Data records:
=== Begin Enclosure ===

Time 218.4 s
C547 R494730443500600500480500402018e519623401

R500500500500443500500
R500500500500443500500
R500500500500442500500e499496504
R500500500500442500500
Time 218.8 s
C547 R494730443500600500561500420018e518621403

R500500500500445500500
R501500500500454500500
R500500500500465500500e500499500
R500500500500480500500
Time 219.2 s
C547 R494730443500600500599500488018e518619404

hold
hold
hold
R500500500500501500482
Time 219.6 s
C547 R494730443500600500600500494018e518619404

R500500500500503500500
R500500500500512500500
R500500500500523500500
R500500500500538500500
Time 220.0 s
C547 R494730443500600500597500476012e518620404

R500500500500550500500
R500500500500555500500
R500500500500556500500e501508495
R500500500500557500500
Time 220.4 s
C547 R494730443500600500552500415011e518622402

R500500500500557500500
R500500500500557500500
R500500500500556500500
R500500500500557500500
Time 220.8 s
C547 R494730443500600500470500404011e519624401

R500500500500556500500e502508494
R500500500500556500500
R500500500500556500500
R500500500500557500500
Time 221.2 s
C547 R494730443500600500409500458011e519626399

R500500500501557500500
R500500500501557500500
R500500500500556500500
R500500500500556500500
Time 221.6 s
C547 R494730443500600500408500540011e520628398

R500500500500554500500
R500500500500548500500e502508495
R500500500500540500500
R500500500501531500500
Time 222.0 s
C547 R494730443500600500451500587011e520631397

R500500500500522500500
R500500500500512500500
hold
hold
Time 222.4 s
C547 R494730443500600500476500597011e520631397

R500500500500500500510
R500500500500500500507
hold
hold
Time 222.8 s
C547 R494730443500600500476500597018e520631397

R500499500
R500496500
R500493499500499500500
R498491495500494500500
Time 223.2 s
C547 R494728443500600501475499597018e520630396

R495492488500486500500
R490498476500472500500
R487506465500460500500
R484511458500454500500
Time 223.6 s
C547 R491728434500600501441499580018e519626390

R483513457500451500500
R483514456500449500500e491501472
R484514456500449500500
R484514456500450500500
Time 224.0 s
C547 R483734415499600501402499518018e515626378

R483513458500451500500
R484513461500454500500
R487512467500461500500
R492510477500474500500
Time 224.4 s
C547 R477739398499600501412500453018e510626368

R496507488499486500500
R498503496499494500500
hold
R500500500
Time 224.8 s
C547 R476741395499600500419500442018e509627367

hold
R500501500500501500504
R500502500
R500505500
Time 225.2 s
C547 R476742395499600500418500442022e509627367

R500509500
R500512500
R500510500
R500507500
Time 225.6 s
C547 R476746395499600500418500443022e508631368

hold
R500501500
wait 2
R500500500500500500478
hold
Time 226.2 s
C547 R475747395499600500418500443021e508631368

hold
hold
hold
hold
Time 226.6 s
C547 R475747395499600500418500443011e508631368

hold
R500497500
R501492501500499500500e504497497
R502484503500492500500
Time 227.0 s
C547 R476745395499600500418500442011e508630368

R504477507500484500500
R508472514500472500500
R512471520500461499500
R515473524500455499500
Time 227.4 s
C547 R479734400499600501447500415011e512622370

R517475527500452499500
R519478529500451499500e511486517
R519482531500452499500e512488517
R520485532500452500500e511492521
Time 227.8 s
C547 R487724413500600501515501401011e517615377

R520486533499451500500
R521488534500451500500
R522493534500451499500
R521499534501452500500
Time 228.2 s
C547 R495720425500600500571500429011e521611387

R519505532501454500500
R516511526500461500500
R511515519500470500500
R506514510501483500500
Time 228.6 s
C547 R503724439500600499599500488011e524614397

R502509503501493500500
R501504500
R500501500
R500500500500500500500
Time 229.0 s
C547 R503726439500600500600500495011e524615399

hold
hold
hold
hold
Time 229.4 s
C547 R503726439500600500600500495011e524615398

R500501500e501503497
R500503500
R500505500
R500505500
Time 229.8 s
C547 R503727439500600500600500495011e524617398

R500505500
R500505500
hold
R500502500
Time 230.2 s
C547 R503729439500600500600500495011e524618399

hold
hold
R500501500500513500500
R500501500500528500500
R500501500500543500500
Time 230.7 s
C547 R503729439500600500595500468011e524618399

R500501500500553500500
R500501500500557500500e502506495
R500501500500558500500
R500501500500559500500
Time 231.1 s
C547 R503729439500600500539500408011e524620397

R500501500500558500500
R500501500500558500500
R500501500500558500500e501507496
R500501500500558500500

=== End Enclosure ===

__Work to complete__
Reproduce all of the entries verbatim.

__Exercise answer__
Time 218.4 s
C547 R494730443500600500480500402018e519623401

R500500500500443500500
R500500500500443500500
R500500500500442500500e499496504
R500500500500442500500
Time 218.8 s
C547 R494730443500600500561500420018e518621403

R500500500500445500500
R501500500500454500500
R500500500500465500500e500499500
R500500500500480500500
Time 219.2 s
C547 R494730443500600500599500488018e518619404

hold
hold
hold
R500500500500501500482
Time 219.6 s
C547 R494730443500600500600500494018e518619404

R500500500500503500500
R500500500500512500500
R500500500500523500500
R500500500500538500500
Time 220.0 s
C547 R494730443500600500597500476012e518620404

R500500500500550500500
R500500500500555500500
R500500500500556500500e501508495
R500500500500557500500
Time 220.4 s
C547 R494730443500600500552500415011e518622402

R500500500500557500500
R500500500500557500500
R500500500500556500500
R500500500500557500500
Time 220.8 s
C547 R494730443500600500470500404011e519624401

R500500500500556500500e502508494
R500500500500556500500
R500500500500556500500
R500500500500557500500
Time 221.2 s
C547 R494730443500600500409500458011e519626399

R500500500501557500500
R500500500501557500500
R500500500500556500500
R500500500500556500500
Time 221.6 s
C547 R494730443500600500408500540011e520628398

R500500500500554500500
R500500500500548500500e502508495
R500500500500540500500
R500500500501531500500
Time 222.0 s
C547 R494730443500600500451500587011e520631397

R500500500500522500500
R500500500500512500500
hold
hold
Time 222.4 s
C547 R494730443500600500476500597011e520631397

R500500500500500500510
R500500500500500500507
hold
hold
Time 222.8 s
C547 R494730443500600500476500597018e520631397

R500499500
R500496500
R500493499500499500500
R498491495500494500500
Time 223.2 s
C547 R494728443500600501475499597018e520630396

R495492488500486500500
R490498476500472500500
R487506465500460500500
R484511458500454500500
Time 223.6 s
C547 R491728434500600501441499580018e519626390

R483513457500451500500
R483514456500449500500e491501472
R484514456500449500500
R484514456500450500500
Time 224.0 s
C547 R483734415499600501402499518018e515626378

R483513458500451500500
R484513461500454500500
R487512467500461500500
R492510477500474500500
Time 224.4 s
C547 R477739398499600501412500453018e510626368

R496507488499486500500
R498503496499494500500
hold
R500500500
Time 224.8 s
C547 R476741395499600500419500442018e509627367

hold
R500501500500501500504
R500502500
R500505500
Time 225.2 s
C547 R476742395499600500418500442022e509627367

R500509500
R500512500
R500510500
R500507500
Time 225.6 s
C547 R476746395499600500418500443022e508631368

hold
R500501500
wait 2
R500500500500500500478
hold
Time 226.2 s
C547 R475747395499600500418500443021e508631368

hold
hold
hold
hold
Time 226.6 s
C547 R475747395499600500418500443011e508631368

hold
R500497500
R501492501500499500500e504497497
R502484503500492500500
Time 227.0 s
C547 R476745395499600500418500442011e508630368

R504477507500484500500
R508472514500472500500
R512471520500461499500
R515473524500455499500
Time 227.4 s
C547 R479734400499600501447500415011e512622370

R517475527500452499500
R519478529500451499500e511486517
R519482531500452499500e512488517
R520485532500452500500e511492521
Time 227.8 s
C547 R487724413500600501515501401011e517615377

R520486533499451500500
R521488534500451500500
R522493534500451499500
R521499534501452500500
Time 228.2 s
C547 R495720425500600500571500429011e521611387

R519505532501454500500
R516511526500461500500
R511515519500470500500
R506514510501483500500
Time 228.6 s
C547 R503724439500600499599500488011e524614397

R502509503501493500500
R501504500
R500501500
R500500500500500500500
Time 229.0 s
C547 R503726439500600500600500495011e524615399

hold
hold
hold
hold
Time 229.4 s
C547 R503726439500600500600500495011e524615398

R500501500e501503497
R500503500
R500505500
R500505500
Time 229.8 s
C547 R503727439500600500600500495011e524617398

R500505500
R500505500
hold
R500502500
Time 230.2 s
C547 R503729439500600500600500495011e524618399

hold
hold
R500501500500513500500
R500501500500528500500
R500501500500543500500
Time 230.7 s
C547 R503729439500600500595500468011e524618399

R500501500500553500500
R500501500500557500500e502506495
R500501500500558500500
R500501500500559500500
Time 231.1 s
C547 R503729439500600500539500408011e524620397

R500501500500558500500
R500501500500558500500
R500501500500558500500e501507496
R500501500500558500500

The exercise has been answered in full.